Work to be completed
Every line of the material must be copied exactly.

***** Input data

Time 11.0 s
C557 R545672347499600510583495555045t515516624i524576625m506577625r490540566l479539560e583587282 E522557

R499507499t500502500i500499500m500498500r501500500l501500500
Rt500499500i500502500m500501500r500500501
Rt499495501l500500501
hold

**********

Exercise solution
Time 11.0 s
C557 R545672347499600510583495555045t515516624i524576625m506577625r490540566l479539560e583587282 E522557

R499507499t500502500i500499500m500498500r501500500l501500500
Rt500499500i500502500m500501500r500500501
Rt499495501l500500501
hold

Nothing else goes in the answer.